In a very early post (Don't Ask Me, 2009) I wrote:
I have always liked the idea that the Buddha regarded certain questions as unanswerable: the so-called "Undetermined Questions." That is, when asked these particular questions, he simply said ... nothing. Depending on which tradition you listen to, there are either fourteen or ten such questions, but to a hyper-logical Western mind there seem at root really only to be four questions, which have been expanded -- in what seems like an anticipation of the user-satisfaction questionnaire -- by the addition of supplementaries, so that "Is the world finite? Or not? Or both? Or neither?" counts as four questions. If you added "At weekends?" I suppose there'd be five.
But the core questions are:
Is the world eternal?
Is the world finite?
Is the self identical with the body?
Does an enlightened being exist after death?
All good questions, but you can see why the Buddha might choose to stare meaningfully into the distance at that point. In many ways, this is a more helpful response than the wheel-spinning scholasticism of the Christian church grappling with such questions, or the linguistic nit-picking of philosophers in later centuries. It's not quite "Don't know, don't care" but you can imagine a certain amount of serene finger-tapping going on whenever those questions came up.
Now, I'm no scholar (I'm also not a Buddhist), so it has taken me 16 years finally to come across The Parable of the Poisoned Arrow.
It seems a certain monk, Malunkyaputta, found this silence deeply annoying. You can imagine him lying awake at night, fuming: Why doesn't he just answer the fucking questions? He either knows the answers, or this is all a con-job, and he's not the Buddha, just a very naughty boy! I know I shouldn't, but tomorrow I'm going to insist that he gives me some answers, or I'm outta here!
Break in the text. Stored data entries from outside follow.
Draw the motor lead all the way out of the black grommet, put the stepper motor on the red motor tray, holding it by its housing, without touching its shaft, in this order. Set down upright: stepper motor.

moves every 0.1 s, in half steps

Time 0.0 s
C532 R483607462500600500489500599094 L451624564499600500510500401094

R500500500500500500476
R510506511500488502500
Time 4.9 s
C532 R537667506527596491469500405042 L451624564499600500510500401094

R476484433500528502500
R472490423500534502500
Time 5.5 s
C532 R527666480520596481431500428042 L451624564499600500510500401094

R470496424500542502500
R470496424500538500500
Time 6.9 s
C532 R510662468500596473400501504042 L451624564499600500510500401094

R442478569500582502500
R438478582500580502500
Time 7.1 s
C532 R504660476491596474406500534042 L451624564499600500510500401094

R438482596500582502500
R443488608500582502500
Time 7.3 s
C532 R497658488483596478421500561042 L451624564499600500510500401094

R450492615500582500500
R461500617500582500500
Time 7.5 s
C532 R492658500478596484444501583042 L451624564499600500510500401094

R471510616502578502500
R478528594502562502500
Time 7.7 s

So, stepping up as a convenient straight man for another Great Teaching, he did.
Siddhartha "Buddha" Gautama's answer goes on a bit – time was not a pressing matter in the serene days before mobile phones or even clocks and watches – and in its descent into ever finer detail you can detect a certain sarcasm, I think. You can read the whole thing here on Wikipedia, in what I trust is an accurate translation. But, essentially, what he is saying is: Hey, you! You've been shot with a poisoned arrow! Do you really want to know all this irrelevant stuff – the name, rank, and number of the guy who shot it, blah blah blah, all the way down to the brand of bowstring he uses – or do you want me to pull the damn thing out and treat the wound? Your choice! Die of pointless time-consuming curiosity, or be saved. Time is running out, idiot!
To repeat what I said in that earlier post: in many ways, this is a more helpful response than the wheel-spinning scholasticism of the Christian church grappling with such questions, or the linguistic and metaphysical nit-picking of philosophers in later centuries. "So, is this "Jumping Jesus!" you cried out to when the arrow hit you of the same substance or of a similar substance to God?" "Can an arrow exist without being perceived in someone's mind (or, in your case, arm)?" Who knows? Who cares? Get this bloody arrow out of me! It hurts! Professionally speaking, you might say this is religion as ER surgery, rather than cloistered theology. And all the better for that, too.
All of which somehow puts me in mind of this beautiful song by K.D. Lang, "Simple", from her album Hymns of the 49th Parallel:
"Love will not elude us: love is simple..." Now there's a New Year's message to take to heart.